Qu’y a-t-il donc dans ces pages pour qu’on les lise avec une telle avidité ? Blanchard allie un style bien à lui, une manière d’être au monde mêlant mélancolie, cheminement aux côtés de la mort qui le hante, un humour omniprésent et le regard d’un lecteur pointu et libre. Enfant marqué par la mort de son père alors qu’il n’avait que six ans – le décompte des années passées sans lui revient chaque 2 juillet dans les premières années des carnets –, par un rapport compliqué avec sa mère, et par son éducation chez les curés – qui le marque autant qu’il ne cesse de la mettre à distance –, Blanchard choisit, après de brillantes études de droit, de renoncer à toute situation, pour se consacrer à la littérature : entendez l’écriture et la lecture, qui occupent une grande partie de ses notes.
À écrire, il préfère lire. Ses lectures jalonnent ces quinze années de carnets et de chroniques. Il y a ses maîtres : Proust (ses 36 raisons de ne pas le lire constituent une belle tranche d’humour) ; Flaubert (il propose un portrait de lui à trente ans de plusieurs pages dont on se demande, comme pour beaucoup d’écrivains, s’il ne dessine pas un autoportrait en creux) ; Léautaud, lu, relu, re-relu au fil de l’acquisition des 18 volumes de son journal au Mercure de France ; Mauriac, dont il (re)lit avec un vif plaisir un roman chaque été. Au-delà, il lit sèchement les auteurs à la mode de ces années-là (Collard, Ravalec, Djian). Il déboulonne quelques statues : Bergounioux et son esprit de sérieux ; Michon, écrivain palimpseste « en passe d’être l’écrivain le plus pistonné de France » ; Le Clézio : « on lui connaît cette opinion “il ne faut pas que l’écrivain soit obsédé par le style.” C’est dire qu’il doit dormir tranquille. » ; Houellebecq, dont la lecture fait l’objet de nombreuses réserves dès 1998, « sa prétention mégalo d’être poète ! Ce mot frôle le blasphème dans son cas, si on le rapporte à tant de platitudes »…

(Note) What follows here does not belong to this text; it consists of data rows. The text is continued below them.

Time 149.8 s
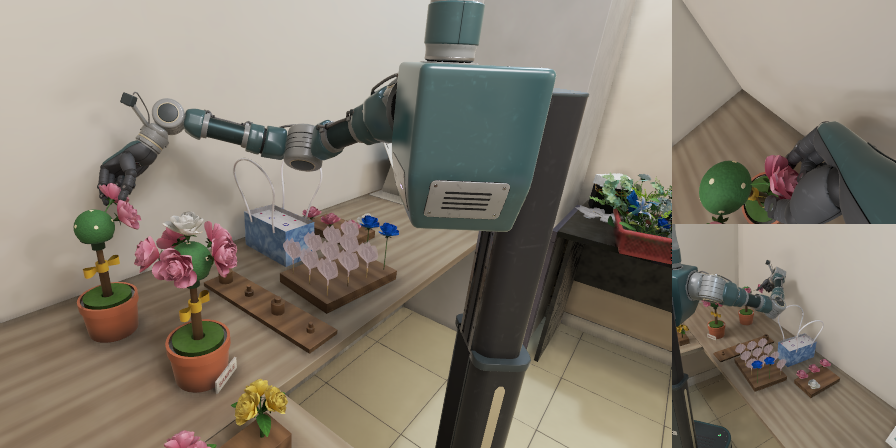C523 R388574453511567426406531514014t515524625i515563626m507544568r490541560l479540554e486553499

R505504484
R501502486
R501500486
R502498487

Il a ses bêtes noires aussi : Robbe-Grillet et les auteurs Minuit, Duras, Ernaux et son écriture plate, ce qui ne l’empêchera pas de louer Les années dans des carnets ultérieurs. Des contemporains, il salue les trois premiers livres d’Amélie Nothomb et de Jean Rouaud et ceux de Richard Millet, considère Éric Holder comme un frimeur – ce que l’on peine à imaginer –, Solde de Bernard Frank comme « un bijou », et offre de magnifiques pages sur Dora Bruder de Modiano. Attiré par la littérature germanique, il lit avec un vif intérêt Thomas Bernhard, est saisi par Mars de Zorn : « un livre unique […] la sublimation de la détresse en des pages pour ainsi dire hors commerce ». Grand lecteur d’écrits intimes, ainsi qu’il nomme les carnets et les journaux d’écrivains, il voue un profond respect à ceux de Cabanis, Calaferte, dont le premier volume, Le chemin de Sion, l’a notablement saisi et accompagné, et Green, même s’il n’hésite pas à pointer la théorisation qui l’agace chez Calaferte ou le commentaire de l’actualité qui devient prédominant chez Green et Cabanis. Il vante les neuf volumes de l’œuvre autobiographique de Christian Guillet, qui « publie dans le désert », tant il la trouve de plus en plus forte à mesure que l’auteur avance dans son projet littéraire élaboré sur trente ans.
Il abhorre les écritures plates, considérant qu’« il ne suffit pas de raconter une histoire, il s’agit de l’écrire ». Ses notes de lecture ont ceci de marquant qu’elles pointent sans retenue forces et faiblesses détectées, passant au scanner également ses coups de cœur. Pour le lecteur, ses multiples piques, toujours argumentées, font que ses enthousiasmes valent blanc-seing et que ses carnets suscitent de nombreuses envies et pistes de lecture. On en resterait là qu’il s’agirait déjà d’une mine. Mais ces carnets disent une vie, une vie vouée à l’écriture, et de quelle manière ! De l’écriture, qu’espère t-il ? Qu’elle le sauve ! Mais de quoi ? Écrivant, « non pour être lu, mais pour être relu », croyant à la seule force d’un livre plus qu’à sa défense par son auteur, il conchie salons du livre et dédicaces, se défie des entretiens radio, télé, refuse « l’écrivain en bête de scène et de cirque »… et publie chez qui veut bien l’éditer pourvu qu’il puisse se soustraire à toute promotion et éviter toute photographie.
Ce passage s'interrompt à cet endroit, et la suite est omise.